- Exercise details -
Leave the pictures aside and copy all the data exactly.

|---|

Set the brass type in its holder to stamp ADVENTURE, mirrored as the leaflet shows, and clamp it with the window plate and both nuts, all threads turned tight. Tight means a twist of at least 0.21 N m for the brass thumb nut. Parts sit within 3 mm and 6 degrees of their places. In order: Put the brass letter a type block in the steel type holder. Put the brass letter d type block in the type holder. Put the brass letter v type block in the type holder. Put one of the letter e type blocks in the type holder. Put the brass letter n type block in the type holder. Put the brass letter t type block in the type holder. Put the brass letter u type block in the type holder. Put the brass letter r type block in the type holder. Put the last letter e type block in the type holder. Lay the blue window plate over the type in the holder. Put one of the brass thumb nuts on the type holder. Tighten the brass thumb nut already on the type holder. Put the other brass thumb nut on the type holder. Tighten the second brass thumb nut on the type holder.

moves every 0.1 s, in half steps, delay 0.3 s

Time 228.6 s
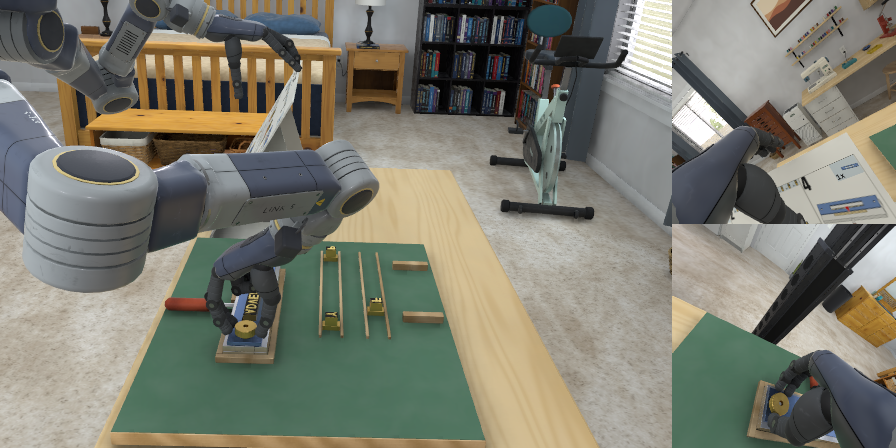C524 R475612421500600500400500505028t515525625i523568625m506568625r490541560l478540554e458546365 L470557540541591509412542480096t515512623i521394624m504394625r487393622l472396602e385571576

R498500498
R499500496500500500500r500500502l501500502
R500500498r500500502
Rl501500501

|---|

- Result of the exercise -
Set the brass type in its holder to stamp ADVENTURE, mirrored as the leaflet shows, and clamp it with the window plate and both nuts, all threads turned tight. Tight means a twist of at least 0.21 N m for the brass thumb nut. Parts sit within 3 mm and 6 degrees of their places. In order: Put the brass letter a type block in the steel type holder. Put the brass letter d type block in the type holder. Put the brass letter v type block in the type holder. Put one of the letter e type blocks in the type holder. Put the brass letter n type block in the type holder. Put the brass letter t type block in the type holder. Put the brass letter u type block in the type holder. Put the brass letter r type block in the type holder. Put the last letter e type block in the type holder. Lay the blue window plate over the type in the holder. Put one of the brass thumb nuts on the type holder. Tighten the brass thumb nut already on the type holder. Put the other brass thumb nut on the type holder. Tighten the second brass thumb nut on the type holder.

moves every 0.1 s, in half steps, delay 0.3 s

Time 228.6 s
C524 R475612421500600500400500505028t515525625i523568625m506568625r490541560l478540554e458546365 L470557540541591509412542480096t515512623i521394624m504394625r487393622l472396602e385571576

R498500498
R499500496500500500500r500500502l501500502
R500500498r500500502
Rl501500501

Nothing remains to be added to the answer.